2. Parimenti infondato il secondo motivo di censura. La Corte di appello, nel pronunciare l'estinzione dei reati edilizi per intervenuta prescrizione, ha adeguatamente motivato, anche facendo richiamo espresso alle argomentazioni della sentenza di primo grado, circa la sussistenza di elementi che non consentono di pervenire al proscioglimento ex art. 129 c.p.p., il quale richiede che il giudice possa constatare dagli atti, in modo incontrovertibile, elementi rilevatori della insussistenza del fatto, della sua irrilevanza penale o dell'estraneità dell'imputato (cfr. Sez. 2, n. 9174 del 29/2/2008, Paladini, Rv. 239552).
3. Quanto al restante delitto di violazione dei sigilli, i motivi di ricorso relativi alla mancata motivazione della posizione degli imputati sono infondati: la sentenza impugnata ha svolto una completa motivazione analizzando gli elementi che conducono ad ascrivere la fattispecie delittuosa ad entrambi gli imputati, in quanto proprietari del terreno sul quale le opere insistevano e pertanto interessati alla loro realizzazione.
4. Per quello che riguarda il motivo di ricorso relativo all'esame degli elementi costitutivi della fattispecie di cui all'art. 349 c.p., la giurisprudenza ha chiarito che tale reato è configurabile anche nel caso in cui i sigilli siano stati apposti esclusivamente per impedire l'uso illegittimo della cosa, perchè questa finalità deve ritenersi compresa in quella, menzionata nella disposizione, di assicurare la conservazione o la identità della cosa. (in tal senso Sez. U, n. 5385 del 10/2/2010, D'Agostino, Rv. 245584).

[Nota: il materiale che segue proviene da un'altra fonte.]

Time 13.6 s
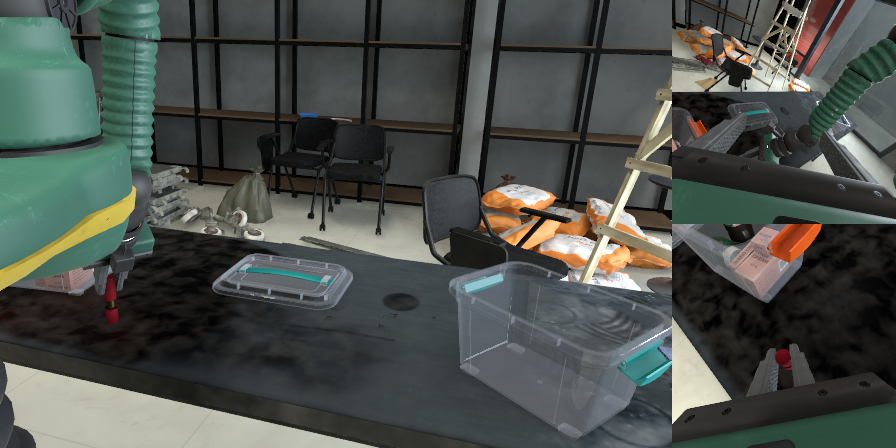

Difatti, oggetto di tutela è l'intangibilità della cosa rispetto ad ogni atto di disposizione o di manomissione e pertanto anche l'interdizione dell'uso disposta dall'autorità ha la finalità di assicurarne la conservazione, a prescindere dalle ragioni del provvedimento di limitazione; di fatti l'apposizione del sigillo è un mezzo di portata generale destinato a rafforzare la protezione delle cose che l'autorità giudiziaria o amministrativa è autorizzata dalla legge a rendere indisponibili per il perseguimento dei suoi compiti istituzionali, e quindi risulta coerente che il legislatore abbia voluto attribuire la medesima ampiezza di significato anche in relazione alla tutela penale riconosciuta a tale strumento. Anche la dottrina, del resto, ha ritenuto che le finalità indicate dall'art. 349 c.p. non escludono la eventuale compresenza di fini ed obiettivi ulteriori rispetto alla conservazione o alla identità della cosa. La Corte di appello ha, quindi, correttamente ritenuto configurabile la fattispecie delittuosa nel caso di specie.

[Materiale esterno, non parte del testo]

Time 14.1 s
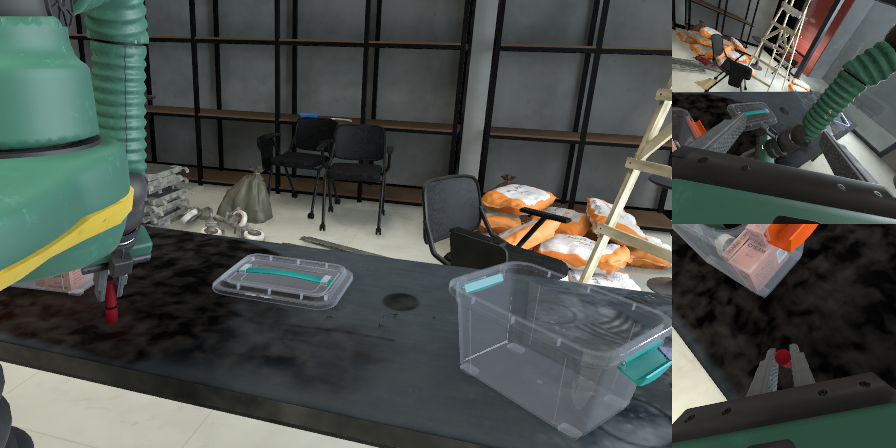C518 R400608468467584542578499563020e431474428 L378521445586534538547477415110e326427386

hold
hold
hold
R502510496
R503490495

5. L'ultimo motivo di censura risulta superato, in quanto volto a proporre una diversa commisurazione della pena tra le fattispecie contravvenzionali ed il delitto di violazione di sigilli, posto che le contravvenzioni sono state dichiarate estinte per intervenuta prescrizione dalla Corte di appello.
Al rigetto del gravame consegue ex art. 616 c.p.p. la condanna dei ricorrenti al pagamento delle spese del procedimento.
PQM
rigetta i ricorsi e condanna ciascuno dei ricorrenti al pagamento delle spese processuali.
Così deciso in Roma, il 17 novembre 2010.